I am old enough to remember - and mourn - the glorious Latin Mass, it's solemnity and mystery that helped you rise above your mundane self and the world around you, and elevate your mind and heart in the quiet majesty of Gregorian chant. It took you out of the day-to-day world and gave you a glimpse of what could be and what was to come. It made you realize that, in the words of the song, if you allowed it to happen, you were being made "more than you could be." It was a solemn celebration, presided over by an ordained priest who did all the work on your behalf, leaving you to submerge yourself in the Divine mystery of the Eucharist. Since then, what was not broken, was "fixed" and the result has been organized chaos and a rush for the exits.

I am old enough to remember that children were taught history and knew and deeply admired most of what could be known about George Washington and the Founding Fathers, their heroism, and their brilliance and foresight in constructing a government designed to reflect the will of the people while restricting both the excesses of their aroused passions and the power of the government they established.
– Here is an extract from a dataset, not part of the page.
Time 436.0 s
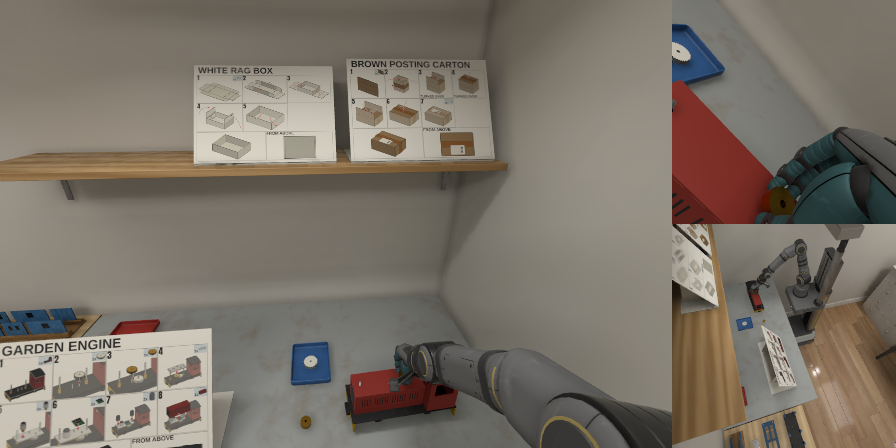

I am old enough to remember when it was taken for granted that this nation was based on the 2000 year-old principles of Christianity upon which Western civilization itself was based, and on the understanding that mankind is never on its own, but subject at all times to the Divine will as expressed most clearly in the Ten Commandments and in Holy Scripture.

The idea that the Founding Fathers meant to denigrate religion and ban it from the public square would have been considered the idiocy that it indeed is. In those days we took the Constitution to mean what it said: that Congress shall make no law respecting an establishment of religion, or prohibiting the free exercise thereof; in other words that the federal government could not establish a state religion a la Britain's state established Anglican Church, nor prohibit the practice of religion in or out of the public square. There was not one word about a "wall of separation between church and state."
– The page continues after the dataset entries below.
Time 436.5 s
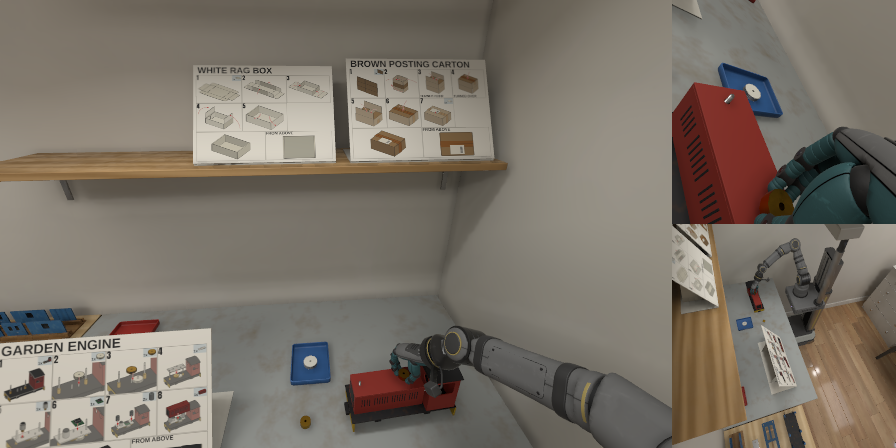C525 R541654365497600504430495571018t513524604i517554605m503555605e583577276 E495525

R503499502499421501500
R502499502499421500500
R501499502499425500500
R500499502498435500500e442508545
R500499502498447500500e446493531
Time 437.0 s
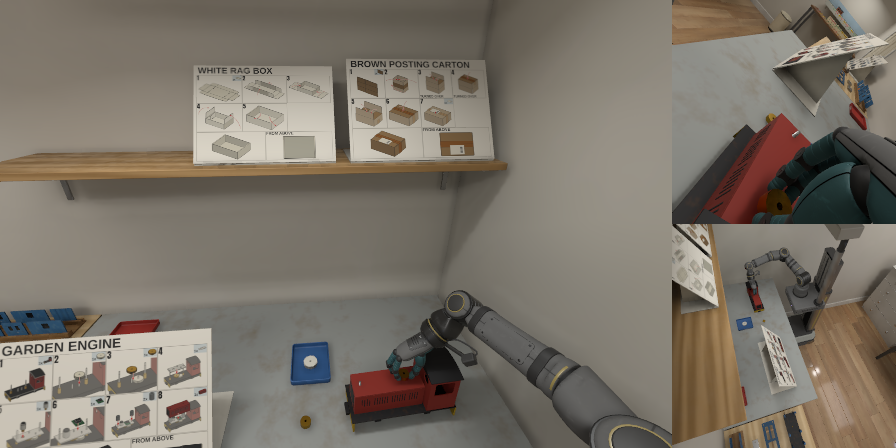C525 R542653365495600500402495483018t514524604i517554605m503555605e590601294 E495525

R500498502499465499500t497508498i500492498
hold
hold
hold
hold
I am old enough to remember that agree or disagree with the government's decision to go to war, once in a war you backed your country to the hilt. You respected those fighting the war and in harm's way, would have tarred and feathered anyone who dared to call them baby killers and worse, and would have banished to the outer darkness a United States Senator who compared them to blood-thirsty tyrants.

I am old enough to remember that at the outbreak of World War II, youngsters yearned to be old enough to serve in the military and go into harm's way to serve their nation in a time of peril. I am old enough to remember the long lines in front of the recruiting stations after Pearl Harbor as millions of young Americans sought to commit their lives to the service of their nation, and the frustration I endured until I reached the magic age of 17 in 1943 and the Marine Corps was rash enough to take me in and endeavor to make a man out of a spoiled brat.

And I'm old enough to remember that in the darkest days of World War II, when the casualty figures in such monumental battles as Tarawa and Normandy and Iwo Jima soared to numbers so high the normal mind could not deal with their reality, and that the normal time overseas for our troops was a long 36 months, there were no calls for giving up the struggle - just grim determination to see the thing through to a victorious conclusion. Americans after all, won all their wars; losing was unthinkable.

I am old enough to remember when Americans looked forward to the future with hope and determination to shape it into what we wanted it to be - we glimpsed that shining city on the hill Ronald Reagan spoke about, and we were determine to reach it. The future was in our hands and we were confident we could make it what we believed it could be. We did not feel the anguish and dread most Americans experience today when envisioning our Nation's future.